Swedbank sees cup half full amid weaker outcomes
Demand for a Eu1.25bn five year Swedbank covered bond on Tuesday exceeded expectations against an inauspicious backdrop, according to an official at the issuer, who said that the pricing also compared favourably with what has been achieved on other recent trades.
Leads Danske, Deutsche, SG, Swedbank and UBS launched Swedbank Hypotek’s Eu1.25bn (Skr11.775bn) five year deal with initial price thoughts of the mid-swaps plus 10bp area, before moving to guidance of the 8bp area after having gathered orders of over Eu1.3bn. The spread was set at 7bp before the books closed at Eu1.6bn.
Stefan Abrahamsson, funding officer at the long term funding desk at Swedbank, said the issuer went ahead with the deal despite the challenging conditions as it does not expect the market to improve this year.
“We are very pleased with the result, especially given the market sentiment,” he said.
More than 80 accounts were present in the final order books, with banks allocated 59%, central banks and official institutions 20%, fund managers 15%, corporates 4%, and others 2%. Investors from Germany and Austria took 46%, the Benelux 20%, the Nordics 11%, the UK and Ireland 9%, France 6%, Switzerland 4%, Asia 3%, and others 1%.
“We saw there were slightly fewer participants this time than in our previous transactions, and a slightly smaller order book, but that is in line with how the market has been for a while,” Abrahamsson said. “In light of that, the order book exceeded my own expectations, with the size and granularity as well.”
He said that the final price in particular represented a good result, compared with recent trades.
“We paid a new issue premium of 6bp-7bp, and that is at the tighter end of the range in the deals we have seen,” Abrahamsson said. “Premiums have come up in the last couple of weeks, so we are pleased.”

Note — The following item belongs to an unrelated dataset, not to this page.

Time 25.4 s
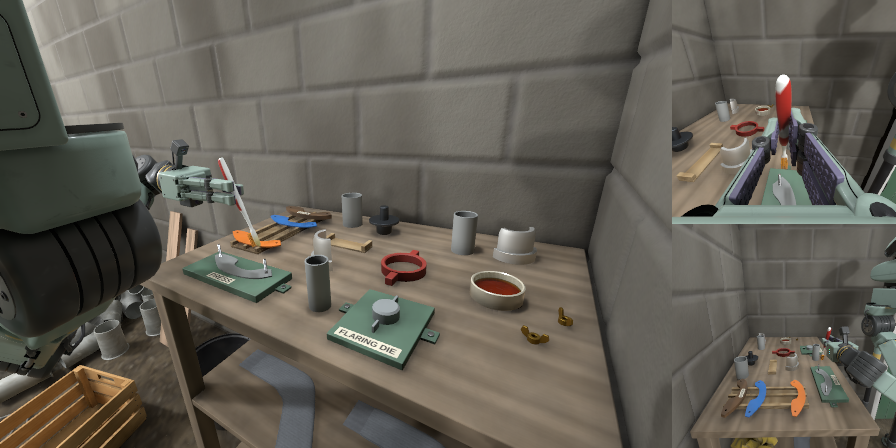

Syndicate officials away from the deal noted that the deal came substantially wider than what Swedish peers achieved previously, with SEB having priced a Eu1bn seven year at 3bp through mid-swaps on 9 June, but they said this was to be expected given market conditions.
“The market has deteriorated substantially in the last one and a half months, and only in the last two weeks has it widened a couple of basis points further,” Abrahamsson said. “You cannot also, for example, compare this deal to our seven year in March, which came at minus 5bp and on which we basically paid no new issue premium, because this is a totally different market sentiment.”
Abrahamsson added that the pricing was equivalent to what the issuer could have achieved in Swedish krona, noting that the domestic market and euro market are currently roughly in line. However, he said the domestic market, like the international market, did not offer easy opportunities.
“It has been quiet in the domestic market in the last couple of weeks,” he said. “We have seen the spread has widened out, in line with international credit spreads.
“We are approaching the end of the year and I expect both the domestic market and the international market will be fairly challenging for the rest of the year.”
The new issue is Swedbank’s second euro benchmark covered bond of the year, while the issuer has also sold a $1bn five year covered bond, in May, and two senior unsecured euro benchmarks, the most recent a Eu500m five year floating rate note on 11 August. Abrahamsson said the issuer is now ahead of its funding plan.
“We will continue to monitor the market, but for the time being we are very satisfied with what we have achieved so far,” he said.